Holroyd K J, Buhl R, Borok Z, Roum J H, Bokser A D, Grimes G J, Czerski D, Cantin A M, Crystal R G
Pulmonary Branch, National Heart, Lung, and Blood Institute, National Institutes of Health, Bethesda, Maryland 20892.
Thorax. 1993 Oct;48(10):985-9. doi: 10.1136/thx.48.10.985.
Concentrations of glutathione, a ubiquitous tripeptide with immune enhancing and antioxidant properties, are decreased in the blood and lung epithelial lining fluid of human immunodeficiency virus (HIV) seropositive individuals. Since the lung is the most common site of infection in those who progress to AIDS it is rational to consider whether it is possible to safely augment glutathione levels in the epithelial lining fluid of HIV seropositive individuals, thus potentially improving local host defence.
Purified reduced glutathione was delivered by aerosol to HIV seropositive individuals (n = 14) and the glutathione levels in lung epithelial lining fluid were compared before and at one, two, and three hours after aerosol administration.
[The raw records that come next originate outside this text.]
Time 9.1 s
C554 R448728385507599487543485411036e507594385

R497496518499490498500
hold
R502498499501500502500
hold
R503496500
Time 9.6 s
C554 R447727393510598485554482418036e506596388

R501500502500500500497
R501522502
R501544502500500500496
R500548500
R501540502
Before treatment total glutathione concentrations in the epithelial lining fluid were approximately 60% of controls. After three days of twice daily doses each of 600 mg reduced glutathione, total glutathione levels in the epithelial lining fluid increased and remained in the normal range for at least three hours after treatment. Strikingly, even though > 95% of the glutathione in the aerosol was in its reduced form, the percentage of oxidised glutathione in epithelial lining fluid increased from 5% before treatment to about 40% three hours after treatment, probably reflecting the use of glutathione as an antioxidant in vivo. No adverse effects were observed.
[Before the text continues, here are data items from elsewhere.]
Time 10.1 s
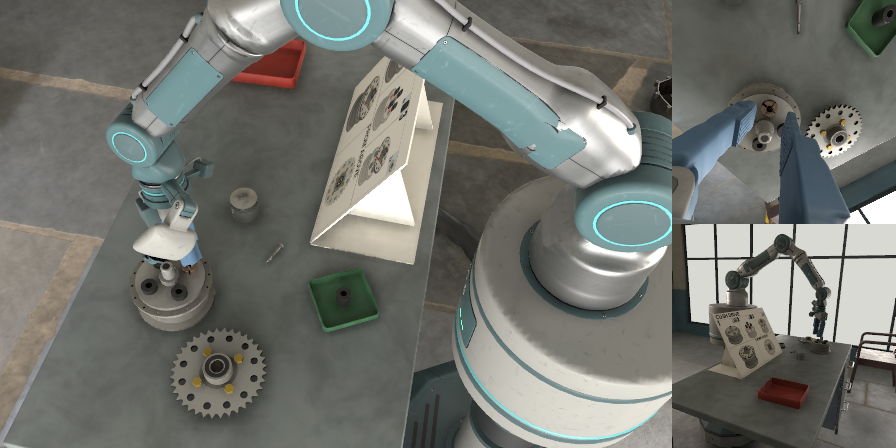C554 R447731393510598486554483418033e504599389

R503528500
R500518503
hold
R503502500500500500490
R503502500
It is feasible and safe to use aerosolised reduced glutathione to augment the deficient glutathione levels of the lower respiratory tract of HIV seropositive individuals. It is rational to evaluate further the efficacy of this tripeptide in improving host defence in HIV seropositive individuals.
谷胱甘肽是一种普遍存在的具有免疫增强和抗氧化特性的三肽,在人类免疫缺陷病毒(HIV)血清阳性个体的血液和肺上皮衬液中浓度降低。由于肺部是那些进展为艾滋病患者最常见的感染部位,因此有理由考虑是否有可能安全地提高HIV血清阳性个体上皮衬液中的谷胱甘肽水平,从而潜在地改善局部宿主防御能力。
将纯化的还原型谷胱甘肽通过气雾剂给予HIV血清阳性个体(n = 14),并比较气雾剂给药前、给药后1小时、2小时和3小时肺上皮衬液中的谷胱甘肽水平。
治疗前,上皮衬液中的总谷胱甘肽浓度约为对照组的60%。每天两次给予600 mg还原型谷胱甘肽,连续三天后,上皮衬液中的总谷胱甘肽水平升高,治疗后至少三小时保持在正常范围内。引人注目的是,尽管气雾剂中> 95%的谷胱甘肽为还原形式,但上皮衬液中氧化型谷胱甘肽的百分比从治疗前的5%增加到治疗后三小时的约40%,这可能反映了谷胱甘肽在体内作为抗氧化剂的作用。未观察到不良反应。
使用雾化还原型谷胱甘肽来提高HIV血清阳性个体下呼吸道缺乏的谷胱甘肽水平是可行且安全的。进一步评估这种三肽在改善HIV血清阳性个体宿主防御方面的疗效是合理的。